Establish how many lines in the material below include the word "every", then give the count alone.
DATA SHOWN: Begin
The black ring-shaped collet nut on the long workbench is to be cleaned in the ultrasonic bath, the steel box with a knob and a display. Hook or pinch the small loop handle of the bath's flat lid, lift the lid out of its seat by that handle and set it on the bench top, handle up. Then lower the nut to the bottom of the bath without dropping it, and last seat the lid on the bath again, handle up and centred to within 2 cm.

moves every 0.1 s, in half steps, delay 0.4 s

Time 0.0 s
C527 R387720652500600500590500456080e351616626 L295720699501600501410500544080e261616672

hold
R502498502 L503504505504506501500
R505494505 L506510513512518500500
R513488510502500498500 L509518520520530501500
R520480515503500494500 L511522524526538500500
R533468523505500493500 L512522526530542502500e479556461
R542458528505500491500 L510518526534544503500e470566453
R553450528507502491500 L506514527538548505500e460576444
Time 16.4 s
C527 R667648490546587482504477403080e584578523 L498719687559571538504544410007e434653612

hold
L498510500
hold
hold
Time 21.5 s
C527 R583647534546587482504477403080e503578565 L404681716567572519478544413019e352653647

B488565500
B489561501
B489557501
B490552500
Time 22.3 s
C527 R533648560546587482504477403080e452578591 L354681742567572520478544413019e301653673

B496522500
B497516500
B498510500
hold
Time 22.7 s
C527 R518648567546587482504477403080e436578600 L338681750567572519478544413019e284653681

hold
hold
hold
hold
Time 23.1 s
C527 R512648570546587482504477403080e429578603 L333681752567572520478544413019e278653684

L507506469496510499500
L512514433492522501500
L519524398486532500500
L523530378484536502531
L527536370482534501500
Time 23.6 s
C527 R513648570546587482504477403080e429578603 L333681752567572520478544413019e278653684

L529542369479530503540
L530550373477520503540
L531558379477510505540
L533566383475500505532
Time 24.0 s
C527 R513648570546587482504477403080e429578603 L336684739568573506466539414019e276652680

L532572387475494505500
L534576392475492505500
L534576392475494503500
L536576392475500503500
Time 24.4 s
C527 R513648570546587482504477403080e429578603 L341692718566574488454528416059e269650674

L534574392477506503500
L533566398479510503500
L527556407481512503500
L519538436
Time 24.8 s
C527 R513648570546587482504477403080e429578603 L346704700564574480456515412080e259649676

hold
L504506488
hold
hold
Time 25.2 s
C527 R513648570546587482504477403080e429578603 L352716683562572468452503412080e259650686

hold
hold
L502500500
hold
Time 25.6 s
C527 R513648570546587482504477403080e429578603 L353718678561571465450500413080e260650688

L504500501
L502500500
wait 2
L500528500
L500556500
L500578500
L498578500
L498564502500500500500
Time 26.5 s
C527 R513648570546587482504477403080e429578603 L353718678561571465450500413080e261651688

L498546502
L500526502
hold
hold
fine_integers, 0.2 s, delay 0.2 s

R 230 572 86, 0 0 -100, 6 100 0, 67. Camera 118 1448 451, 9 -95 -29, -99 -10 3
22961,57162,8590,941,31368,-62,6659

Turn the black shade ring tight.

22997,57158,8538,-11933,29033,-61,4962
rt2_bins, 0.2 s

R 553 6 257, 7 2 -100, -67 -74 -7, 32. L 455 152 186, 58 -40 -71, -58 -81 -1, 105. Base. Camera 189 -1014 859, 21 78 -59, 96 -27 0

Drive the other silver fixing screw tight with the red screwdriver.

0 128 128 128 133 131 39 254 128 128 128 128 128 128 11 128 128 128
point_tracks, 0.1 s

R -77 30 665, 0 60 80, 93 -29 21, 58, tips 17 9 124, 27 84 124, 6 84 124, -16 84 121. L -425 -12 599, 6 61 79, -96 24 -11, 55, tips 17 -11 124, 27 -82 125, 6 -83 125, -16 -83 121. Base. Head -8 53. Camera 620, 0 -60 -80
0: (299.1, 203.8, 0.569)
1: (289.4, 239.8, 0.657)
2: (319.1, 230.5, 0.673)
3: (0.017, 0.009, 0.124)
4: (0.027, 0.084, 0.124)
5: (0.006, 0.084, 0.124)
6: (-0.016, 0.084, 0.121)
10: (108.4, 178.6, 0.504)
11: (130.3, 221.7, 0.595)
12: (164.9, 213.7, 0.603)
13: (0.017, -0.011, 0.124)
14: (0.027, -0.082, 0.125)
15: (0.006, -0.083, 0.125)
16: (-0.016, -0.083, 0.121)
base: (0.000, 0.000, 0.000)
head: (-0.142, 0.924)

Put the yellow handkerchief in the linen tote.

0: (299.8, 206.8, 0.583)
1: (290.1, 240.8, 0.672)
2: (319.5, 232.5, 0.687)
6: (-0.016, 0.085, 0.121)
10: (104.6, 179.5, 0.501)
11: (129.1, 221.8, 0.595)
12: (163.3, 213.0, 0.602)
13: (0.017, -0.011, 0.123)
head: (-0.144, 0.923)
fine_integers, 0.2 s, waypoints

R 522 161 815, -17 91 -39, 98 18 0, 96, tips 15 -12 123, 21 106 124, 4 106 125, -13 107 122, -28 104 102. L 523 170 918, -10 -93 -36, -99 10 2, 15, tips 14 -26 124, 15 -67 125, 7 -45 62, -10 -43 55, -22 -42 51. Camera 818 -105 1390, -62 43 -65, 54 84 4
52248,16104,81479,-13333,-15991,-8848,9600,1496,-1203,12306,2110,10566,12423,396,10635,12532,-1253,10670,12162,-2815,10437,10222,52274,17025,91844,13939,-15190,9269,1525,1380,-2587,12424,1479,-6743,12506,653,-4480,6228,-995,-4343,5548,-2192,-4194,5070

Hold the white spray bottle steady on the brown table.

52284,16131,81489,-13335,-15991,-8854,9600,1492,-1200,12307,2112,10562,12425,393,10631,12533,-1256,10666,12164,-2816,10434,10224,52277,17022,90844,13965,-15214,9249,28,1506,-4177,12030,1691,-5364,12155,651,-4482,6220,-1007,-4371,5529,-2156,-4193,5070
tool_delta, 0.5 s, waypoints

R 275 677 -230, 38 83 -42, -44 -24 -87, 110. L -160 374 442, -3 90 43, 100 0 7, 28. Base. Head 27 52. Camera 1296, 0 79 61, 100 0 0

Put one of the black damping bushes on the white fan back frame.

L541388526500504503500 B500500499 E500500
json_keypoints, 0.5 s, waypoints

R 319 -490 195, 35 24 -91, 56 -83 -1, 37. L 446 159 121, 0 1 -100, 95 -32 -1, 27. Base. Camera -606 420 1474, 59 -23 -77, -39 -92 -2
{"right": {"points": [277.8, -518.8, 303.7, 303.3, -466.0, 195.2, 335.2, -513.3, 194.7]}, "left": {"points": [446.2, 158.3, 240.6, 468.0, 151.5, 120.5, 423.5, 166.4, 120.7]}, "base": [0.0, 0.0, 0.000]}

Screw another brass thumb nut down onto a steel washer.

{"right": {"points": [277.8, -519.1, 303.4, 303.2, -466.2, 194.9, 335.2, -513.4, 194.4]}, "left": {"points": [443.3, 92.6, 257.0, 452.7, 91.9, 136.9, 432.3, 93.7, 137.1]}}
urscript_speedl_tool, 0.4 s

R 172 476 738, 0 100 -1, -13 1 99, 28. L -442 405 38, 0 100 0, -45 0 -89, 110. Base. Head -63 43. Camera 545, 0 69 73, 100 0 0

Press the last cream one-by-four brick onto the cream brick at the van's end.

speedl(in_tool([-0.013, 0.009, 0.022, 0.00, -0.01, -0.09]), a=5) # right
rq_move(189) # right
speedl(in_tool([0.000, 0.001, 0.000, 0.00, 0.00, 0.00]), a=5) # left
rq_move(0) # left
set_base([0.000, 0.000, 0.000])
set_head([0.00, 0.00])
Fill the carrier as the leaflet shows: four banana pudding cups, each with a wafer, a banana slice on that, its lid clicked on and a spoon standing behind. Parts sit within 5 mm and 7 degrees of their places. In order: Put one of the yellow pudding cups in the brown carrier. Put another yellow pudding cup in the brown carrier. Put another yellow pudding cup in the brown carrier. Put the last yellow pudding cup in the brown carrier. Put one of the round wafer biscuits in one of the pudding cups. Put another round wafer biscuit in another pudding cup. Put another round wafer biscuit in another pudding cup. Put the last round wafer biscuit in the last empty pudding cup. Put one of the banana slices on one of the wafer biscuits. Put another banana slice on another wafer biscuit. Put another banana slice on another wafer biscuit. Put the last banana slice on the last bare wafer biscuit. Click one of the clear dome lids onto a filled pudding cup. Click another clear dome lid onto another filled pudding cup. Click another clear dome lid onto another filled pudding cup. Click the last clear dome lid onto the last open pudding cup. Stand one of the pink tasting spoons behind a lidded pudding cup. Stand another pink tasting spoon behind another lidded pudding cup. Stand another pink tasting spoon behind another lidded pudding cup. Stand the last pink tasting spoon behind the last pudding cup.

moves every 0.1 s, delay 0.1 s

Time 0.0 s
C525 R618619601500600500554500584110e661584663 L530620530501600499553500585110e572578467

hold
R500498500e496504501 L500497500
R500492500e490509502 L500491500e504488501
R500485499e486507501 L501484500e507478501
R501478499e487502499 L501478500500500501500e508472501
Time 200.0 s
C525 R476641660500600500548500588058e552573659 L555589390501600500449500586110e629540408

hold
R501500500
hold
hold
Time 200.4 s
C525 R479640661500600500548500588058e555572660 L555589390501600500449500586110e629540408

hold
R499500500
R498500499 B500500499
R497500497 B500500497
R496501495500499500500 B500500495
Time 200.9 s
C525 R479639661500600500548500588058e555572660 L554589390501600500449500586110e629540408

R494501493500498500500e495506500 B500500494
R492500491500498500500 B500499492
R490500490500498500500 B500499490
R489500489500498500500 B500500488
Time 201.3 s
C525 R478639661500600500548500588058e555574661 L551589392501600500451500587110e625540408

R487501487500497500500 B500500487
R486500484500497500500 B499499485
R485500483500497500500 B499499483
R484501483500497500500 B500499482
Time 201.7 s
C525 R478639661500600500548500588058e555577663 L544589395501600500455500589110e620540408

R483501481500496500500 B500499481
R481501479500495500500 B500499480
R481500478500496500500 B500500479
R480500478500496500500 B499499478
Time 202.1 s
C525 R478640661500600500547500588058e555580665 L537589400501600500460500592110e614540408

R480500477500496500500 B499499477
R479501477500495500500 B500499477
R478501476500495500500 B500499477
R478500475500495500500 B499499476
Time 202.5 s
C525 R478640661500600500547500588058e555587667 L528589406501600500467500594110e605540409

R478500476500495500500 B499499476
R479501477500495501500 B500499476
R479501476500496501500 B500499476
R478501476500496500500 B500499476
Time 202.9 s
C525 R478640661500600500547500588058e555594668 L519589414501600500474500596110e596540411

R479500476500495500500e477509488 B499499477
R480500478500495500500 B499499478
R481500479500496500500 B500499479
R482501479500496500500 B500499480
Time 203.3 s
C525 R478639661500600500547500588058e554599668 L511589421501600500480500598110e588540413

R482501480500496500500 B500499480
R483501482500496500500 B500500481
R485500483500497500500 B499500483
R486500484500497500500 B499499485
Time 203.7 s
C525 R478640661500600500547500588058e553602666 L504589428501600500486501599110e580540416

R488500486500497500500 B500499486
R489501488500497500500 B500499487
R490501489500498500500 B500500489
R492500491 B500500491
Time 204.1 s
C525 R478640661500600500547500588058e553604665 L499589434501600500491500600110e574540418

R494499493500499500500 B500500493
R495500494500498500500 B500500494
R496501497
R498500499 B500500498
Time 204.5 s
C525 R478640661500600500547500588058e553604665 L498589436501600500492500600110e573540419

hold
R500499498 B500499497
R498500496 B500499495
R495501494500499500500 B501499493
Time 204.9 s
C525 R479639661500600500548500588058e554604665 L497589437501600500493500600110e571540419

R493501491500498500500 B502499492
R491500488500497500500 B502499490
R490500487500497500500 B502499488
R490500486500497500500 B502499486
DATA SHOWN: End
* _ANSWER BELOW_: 2